Les Dardenne mollement accueillis
Si une première palme n’est pas promise à Pedro Almodovar, ce n’est pas non plus dans la poche pour les frères Dardenne, qui eux visent le triplé avec La fille inconnue. Pas accueilli d’une façon aussi hostile que Personal Shopper, il n'a malgré tout eu droit qu'à des applaudissements mous. Accompagnés de quelques sifflets et de tweets peu charitables. Exaspérant, plat, fable trop prévisible, en demi-teinte…
Certes ce n’est pas du tout grand Dardenne, mais là encore le jugement est bien sévère pour l’histoire de Jenny, jeune médecin rongé par le remord pour avoir refusé d’ouvrir la porte de son cabinet à une jeune fille, retrouvée morte le lendemain matin. Apprenant de surcroît que la police ignore son identité, elle va tenter, toute seule, de la trouver.
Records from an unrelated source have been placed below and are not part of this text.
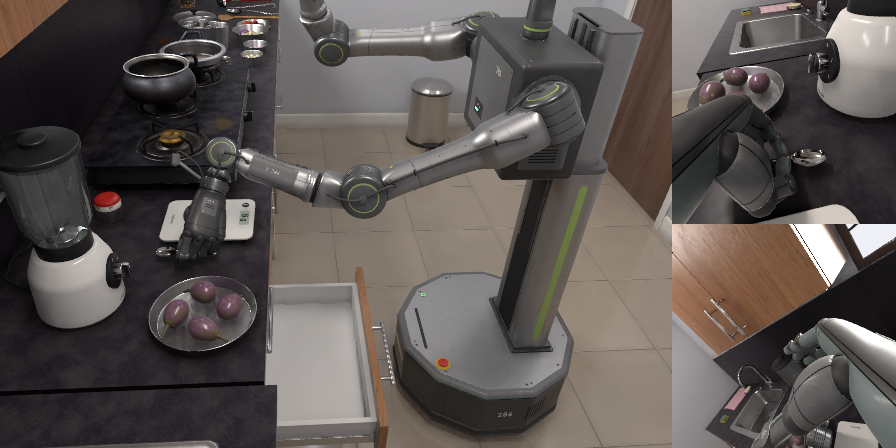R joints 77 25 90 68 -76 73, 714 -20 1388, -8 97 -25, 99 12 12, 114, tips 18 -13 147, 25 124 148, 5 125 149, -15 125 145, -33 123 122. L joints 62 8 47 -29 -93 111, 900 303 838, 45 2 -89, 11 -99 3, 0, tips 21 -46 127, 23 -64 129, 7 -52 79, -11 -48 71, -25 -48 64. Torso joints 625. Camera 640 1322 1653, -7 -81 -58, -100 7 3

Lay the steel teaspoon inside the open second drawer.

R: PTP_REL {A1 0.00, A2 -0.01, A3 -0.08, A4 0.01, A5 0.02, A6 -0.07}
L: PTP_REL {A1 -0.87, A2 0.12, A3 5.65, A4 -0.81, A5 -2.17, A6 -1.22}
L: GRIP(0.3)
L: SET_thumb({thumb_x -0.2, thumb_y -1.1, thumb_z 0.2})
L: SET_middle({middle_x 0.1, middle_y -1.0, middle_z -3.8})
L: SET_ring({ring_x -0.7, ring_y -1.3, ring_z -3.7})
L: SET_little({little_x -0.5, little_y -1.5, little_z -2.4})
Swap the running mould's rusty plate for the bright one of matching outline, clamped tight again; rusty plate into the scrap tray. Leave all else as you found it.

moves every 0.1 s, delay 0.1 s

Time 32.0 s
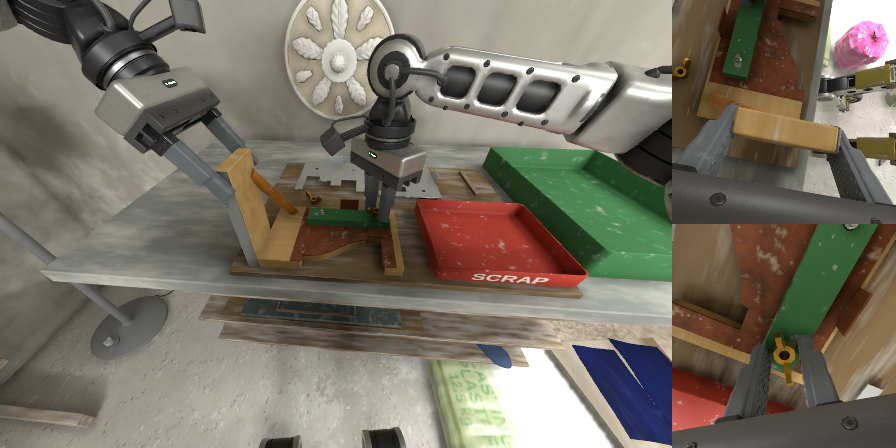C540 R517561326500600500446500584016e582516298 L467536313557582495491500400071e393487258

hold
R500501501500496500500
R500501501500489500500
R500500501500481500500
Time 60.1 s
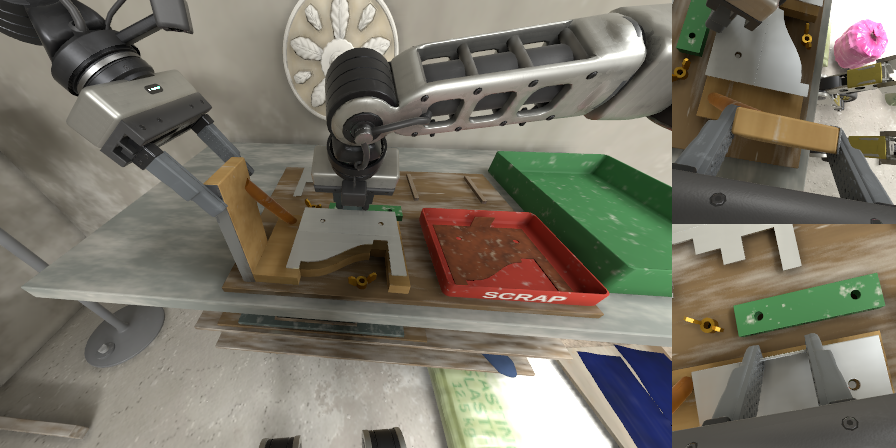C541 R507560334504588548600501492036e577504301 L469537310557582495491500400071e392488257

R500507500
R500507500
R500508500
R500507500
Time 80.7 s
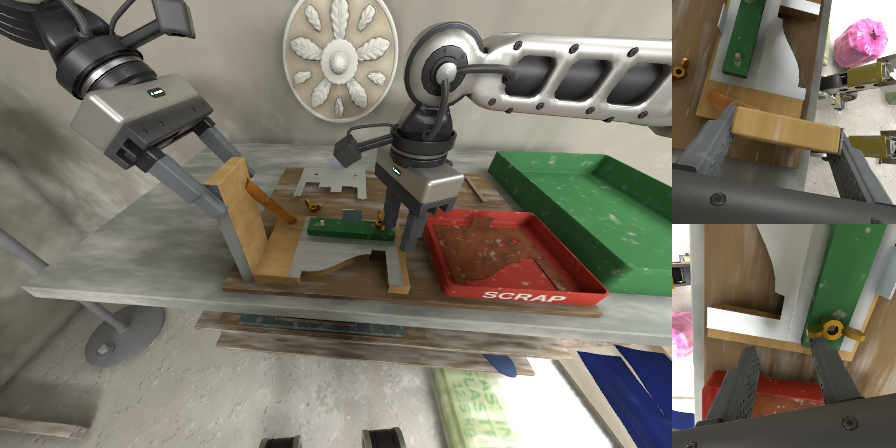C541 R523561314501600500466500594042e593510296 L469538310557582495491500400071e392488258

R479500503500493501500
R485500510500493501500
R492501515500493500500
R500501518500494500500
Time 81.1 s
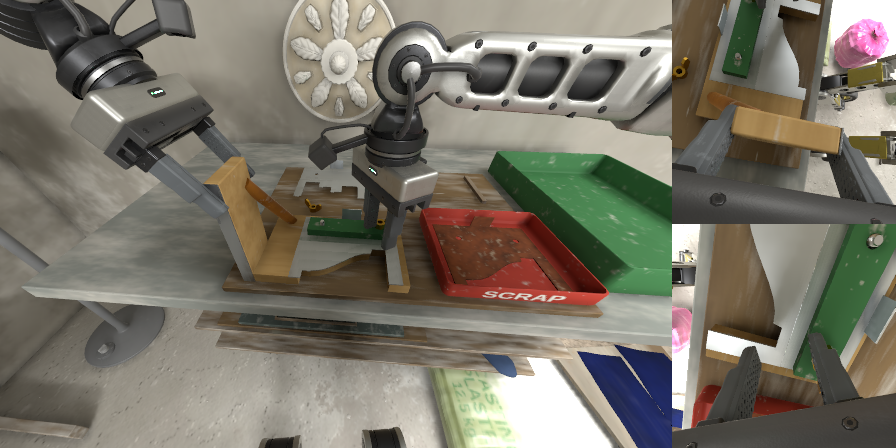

Jusqu’alors centré sur les gestes et le quotidien d’un médecin généraliste chargé de former un stagiaire, le film qui livre, à l’instar de Pedro Almodovar une réflexion sur la culpabilité, bifurque vers une enquête policière qui n’est pas d’un intérêt majeur Reste que s’il laisse un peu sur sa faim, le dernier-né des Belges est porté par une Adèle Haenel remarquable enlevant le morceau par son jeu à la fois simple sobre, naturel et intense.
Julieta de Pedro Almodovar à l'affiche dans les salles de suisse romande dès mercredi 18 mai.